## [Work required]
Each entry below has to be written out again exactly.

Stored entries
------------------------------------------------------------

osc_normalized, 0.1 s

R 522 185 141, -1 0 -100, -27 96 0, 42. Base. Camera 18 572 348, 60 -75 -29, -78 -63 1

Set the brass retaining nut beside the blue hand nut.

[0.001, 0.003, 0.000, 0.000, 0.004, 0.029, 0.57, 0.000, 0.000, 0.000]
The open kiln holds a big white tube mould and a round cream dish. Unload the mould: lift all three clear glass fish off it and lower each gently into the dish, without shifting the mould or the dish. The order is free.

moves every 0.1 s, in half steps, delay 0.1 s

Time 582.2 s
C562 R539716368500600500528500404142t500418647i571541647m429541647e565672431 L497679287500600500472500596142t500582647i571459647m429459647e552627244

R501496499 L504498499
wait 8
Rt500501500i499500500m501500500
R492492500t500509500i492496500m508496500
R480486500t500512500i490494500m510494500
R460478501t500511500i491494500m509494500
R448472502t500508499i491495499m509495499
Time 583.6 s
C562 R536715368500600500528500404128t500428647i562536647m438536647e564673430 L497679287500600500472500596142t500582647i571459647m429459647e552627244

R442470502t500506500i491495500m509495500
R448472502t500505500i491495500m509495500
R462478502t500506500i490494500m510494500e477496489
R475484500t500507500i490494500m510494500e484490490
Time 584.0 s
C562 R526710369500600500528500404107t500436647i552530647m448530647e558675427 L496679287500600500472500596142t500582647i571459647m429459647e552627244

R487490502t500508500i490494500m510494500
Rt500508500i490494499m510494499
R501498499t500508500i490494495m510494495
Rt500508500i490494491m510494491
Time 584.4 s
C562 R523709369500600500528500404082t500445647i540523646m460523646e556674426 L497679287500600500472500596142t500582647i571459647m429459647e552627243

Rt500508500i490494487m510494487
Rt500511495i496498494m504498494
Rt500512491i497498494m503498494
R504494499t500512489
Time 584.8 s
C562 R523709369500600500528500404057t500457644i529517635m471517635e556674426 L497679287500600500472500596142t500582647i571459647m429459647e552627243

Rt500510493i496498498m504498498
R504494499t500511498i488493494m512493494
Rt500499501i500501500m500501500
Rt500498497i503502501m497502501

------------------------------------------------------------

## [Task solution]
osc_normalized, 0.1 s

R 522 185 141, -1 0 -100, -27 96 0, 42. Base. Camera 18 572 348, 60 -75 -29, -78 -63 1

Set the brass retaining nut beside the blue hand nut.

[0.001, 0.003, 0.000, 0.000, 0.004, 0.029, 0.57, 0.000, 0.000, 0.000]
The open kiln holds a big white tube mould and a round cream dish. Unload the mould: lift all three clear glass fish off it and lower each gently into the dish, without shifting the mould or the dish. The order is free.

moves every 0.1 s, in half steps, delay 0.1 s

Time 582.2 s
C562 R539716368500600500528500404142t500418647i571541647m429541647e565672431 L497679287500600500472500596142t500582647i571459647m429459647e552627244

R501496499 L504498499
wait 8
Rt500501500i499500500m501500500
R492492500t500509500i492496500m508496500
R480486500t500512500i490494500m510494500
R460478501t500511500i491494500m509494500
R448472502t500508499i491495499m509495499
Time 583.6 s
C562 R536715368500600500528500404128t500428647i562536647m438536647e564673430 L497679287500600500472500596142t500582647i571459647m429459647e552627244

R442470502t500506500i491495500m509495500
R448472502t500505500i491495500m509495500
R462478502t500506500i490494500m510494500e477496489
R475484500t500507500i490494500m510494500e484490490
Time 584.0 s
C562 R526710369500600500528500404107t500436647i552530647m448530647e558675427 L496679287500600500472500596142t500582647i571459647m429459647e552627244

R487490502t500508500i490494500m510494500
Rt500508500i490494499m510494499
R501498499t500508500i490494495m510494495
Rt500508500i490494491m510494491
Time 584.4 s
C562 R523709369500600500528500404082t500445647i540523646m460523646e556674426 L497679287500600500472500596142t500582647i571459647m429459647e552627243

Rt500508500i490494487m510494487
Rt500511495i496498494m504498494
Rt500512491i497498494m503498494
R504494499t500512489
Time 584.8 s
C562 R523709369500600500528500404057t500457644i529517635m471517635e556674426 L497679287500600500472500596142t500582647i571459647m429459647e552627243

Rt500510493i496498498m504498498
R504494499t500511498i488493494m512493494
Rt500499501i500501500m500501500
Rt500498497i503502501m497502501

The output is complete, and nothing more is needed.